The broad light of Minerva, builder of scaffolds,

where there is no room for dream or its hazy flower.

You call on the old light that stays on the brow,

not descending to the mouth or the heart of man.

A light feared by the loving vines of Bacchus

and the chaotic force of curving water.

You do well when you post warning flags

along the dark limit that shines in the night.

As a painter, you refuse to have your forms softened

by the shifting cotton of an unexpected cloud.

The fish in the fishbowl and the bird in the cage.

You refuse to invent them in the sea or the air.

You stylize or copy once you have seen

their small, agile bodies with your honest eyes.

You love a matter definite and exact,

where the toadstool cannot pitch its camp.

You love the architecture that builds on the absent

and admit the flag simply as a joke.

The steel compass tells its short, elastic verse.

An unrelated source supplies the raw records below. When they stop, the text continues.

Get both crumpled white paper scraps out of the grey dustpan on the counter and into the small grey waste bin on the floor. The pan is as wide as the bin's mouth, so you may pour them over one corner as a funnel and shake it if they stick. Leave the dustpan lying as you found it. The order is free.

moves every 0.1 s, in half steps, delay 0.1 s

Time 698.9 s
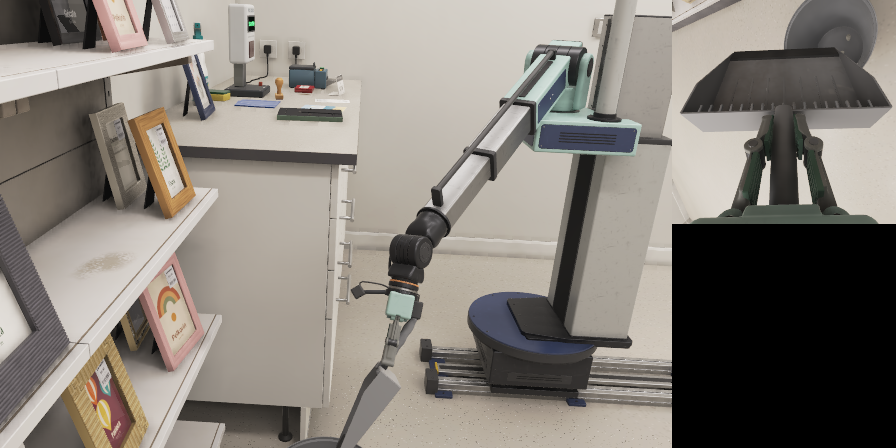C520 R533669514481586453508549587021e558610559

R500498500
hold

Unknown clouds rise to deny the sphere exists.

The straight line tells of its upward struggle

and the learned crystals sing their geometries.

But also the rose of the garden where you live.

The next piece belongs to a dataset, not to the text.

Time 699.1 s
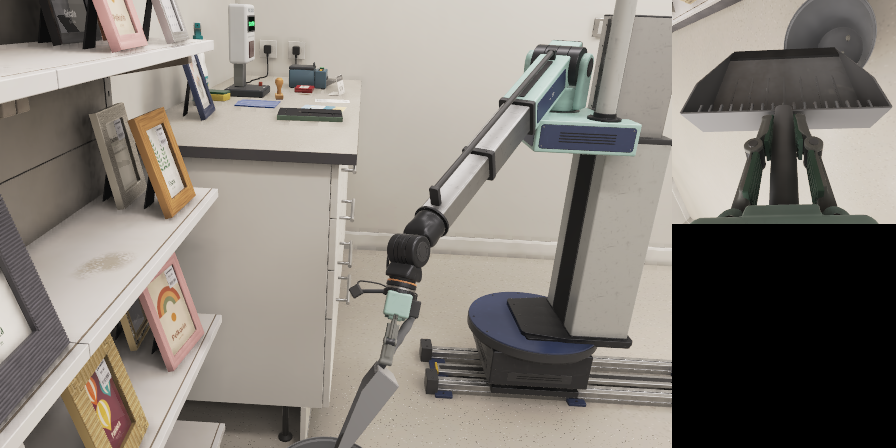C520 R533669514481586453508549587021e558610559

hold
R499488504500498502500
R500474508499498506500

Always the rose, always, our north and south!

Calm and ingathered like an eyeless statue,

not knowing the buried struggle it provokes.

Pure rose, clean of artifice and rough sketches,

opening for us the slender wings of the smile.

(Pinned butterfly that ponders its flight.)

Rose of balance, with no self-inflicted pains.

Always the rose!

Oh Salvador Dali, of the olive-colored voice!

I speak of what your person and your paintings tell me.

I do not praise your halting adolescent brush,

but I sing the steady aim of your arrows.

I sing your fair struggle of Catalan lights,

your love of what might be made clear.

I sing your astronomical and tender heart,

a never-wounded deck of French cards.

I sing your restless longing for the statue,

your fear of the feelings that await you in the street.

I sing the small sea siren who sings to you,

riding her bicycle of corals and conches.

But above all I sing a common thought

that joins us in the dark and golden hours.

The light that blinds our eyes is not art.

Rather it is love, friendship, crossed swords.

Not the picture you patiently trace,

but the breast of Theresa, she of sleepless skin,

the tight-wound curls of Mathilde the ungrateful,

our friendship, painted bright as a game board.

May fingerprints of blood on gold

streak the heart of eternal Catalunya.

May stars like falconless fists shine on you,

while your painting and your life break into flower.

Don’t watch the water clock with its membraned wings

or the hard scythe of the allegory.

Always in the air, dress and undress your brush

before the sea peopled with sailors and ships.